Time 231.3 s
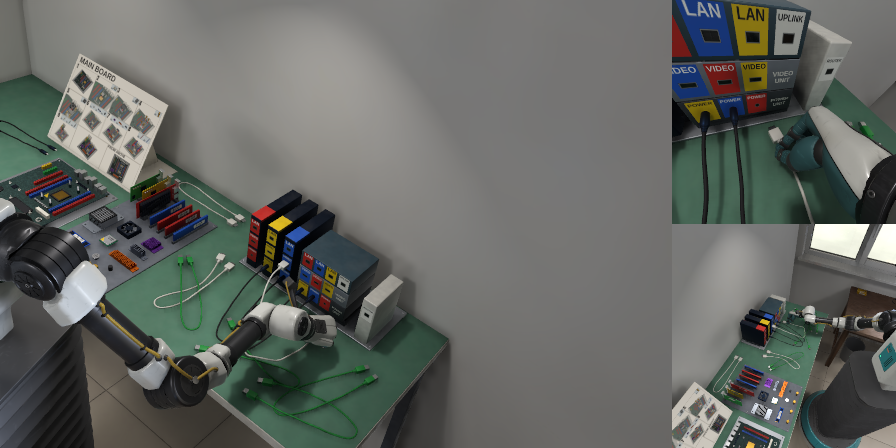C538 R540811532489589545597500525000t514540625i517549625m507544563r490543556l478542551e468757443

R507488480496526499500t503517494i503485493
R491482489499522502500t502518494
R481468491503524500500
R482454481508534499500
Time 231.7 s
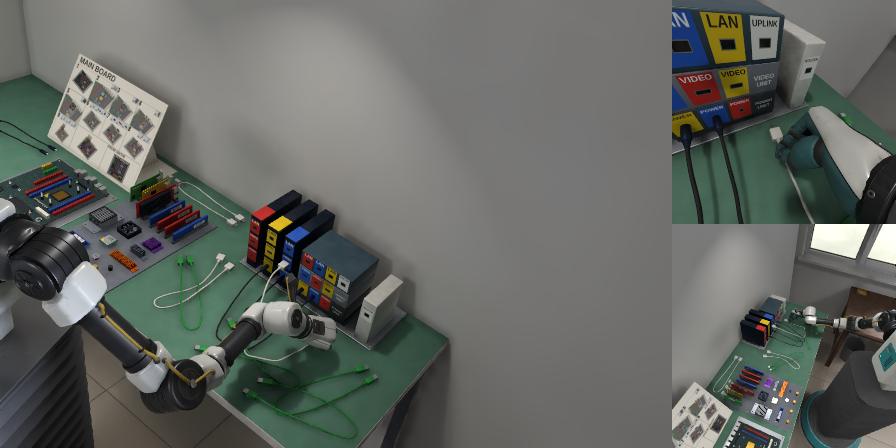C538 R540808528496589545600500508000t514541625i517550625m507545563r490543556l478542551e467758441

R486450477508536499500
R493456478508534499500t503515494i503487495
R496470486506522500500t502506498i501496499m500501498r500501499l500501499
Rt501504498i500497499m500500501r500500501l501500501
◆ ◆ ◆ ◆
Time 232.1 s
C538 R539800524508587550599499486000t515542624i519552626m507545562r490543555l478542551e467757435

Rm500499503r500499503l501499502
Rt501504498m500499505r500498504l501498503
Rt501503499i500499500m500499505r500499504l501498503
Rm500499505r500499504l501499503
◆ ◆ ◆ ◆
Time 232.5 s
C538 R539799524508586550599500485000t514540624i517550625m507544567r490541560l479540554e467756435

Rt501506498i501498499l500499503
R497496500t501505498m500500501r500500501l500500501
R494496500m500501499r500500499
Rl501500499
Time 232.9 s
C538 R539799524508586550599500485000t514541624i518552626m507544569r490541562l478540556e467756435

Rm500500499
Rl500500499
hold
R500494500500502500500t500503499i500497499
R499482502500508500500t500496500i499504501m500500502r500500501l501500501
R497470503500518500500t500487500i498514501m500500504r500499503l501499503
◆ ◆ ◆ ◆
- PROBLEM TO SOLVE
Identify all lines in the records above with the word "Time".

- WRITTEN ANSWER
Time 231.3 s
Time 231.7 s
Time 232.1 s
Time 232.5 s
Time 232.9 s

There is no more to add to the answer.